The Court finds and rules that given the language employed in the mortgage, the purpose of the loan, and the relationship of the loan to the supply agreement, USA, which was represented by counsel, knew or reasonably should have known that the mortgage secured future debt to PPD incurred as a result of the supply agreement. Massachusetts Municipal Wholesale Elec. Co. v. Danvers, 411 Mass. 39 (1991).
Hayek is the principal of USA. He did not testify at trial. USA’s failure to call Hayek permits an inference that his testimony would not have been helpful to the claim made by USA in this bifurcated portion of the case.

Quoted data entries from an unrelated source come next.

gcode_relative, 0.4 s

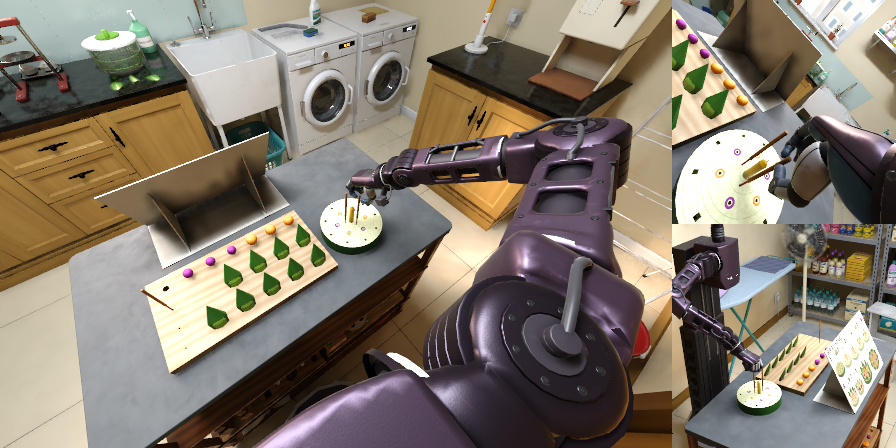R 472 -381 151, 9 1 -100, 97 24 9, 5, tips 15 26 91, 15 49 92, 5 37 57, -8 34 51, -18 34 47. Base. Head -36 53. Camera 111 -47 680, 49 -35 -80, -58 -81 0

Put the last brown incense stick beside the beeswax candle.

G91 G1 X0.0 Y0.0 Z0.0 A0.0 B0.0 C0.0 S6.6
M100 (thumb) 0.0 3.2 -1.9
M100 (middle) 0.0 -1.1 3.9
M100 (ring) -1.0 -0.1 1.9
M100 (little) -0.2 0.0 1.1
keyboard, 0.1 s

The Court finds that there is no evidence of unfairness or oppressiveness in the relationship between USA and PPD. The loans and subsequent gasoline deliveries by PPD were made for business purposes in a commercial setting. USA and PPD were each represented by counsel during all of the negotiations and execution of documents. PPD made accommodations to USA by forbearing institution of suit on the old debt and by providing additional credit through continued deliveries of gasoline in 2001 upon the promise of Hayek that USA would make payments for these gasoline deliveries. PPD relied on the mortgages as security for the promises of USA and Hayek.
INTERIM FINDINGS
This Court finds that the intent of the parties was to include future sales of gasoline over a ten-year period of the first and second mortgages to be included and part of the “dragnet” clause of each mortgage. This Court finds that USA is in default of its payments under the supply agreement; and, therefore, in default of its terms on the second mortgage.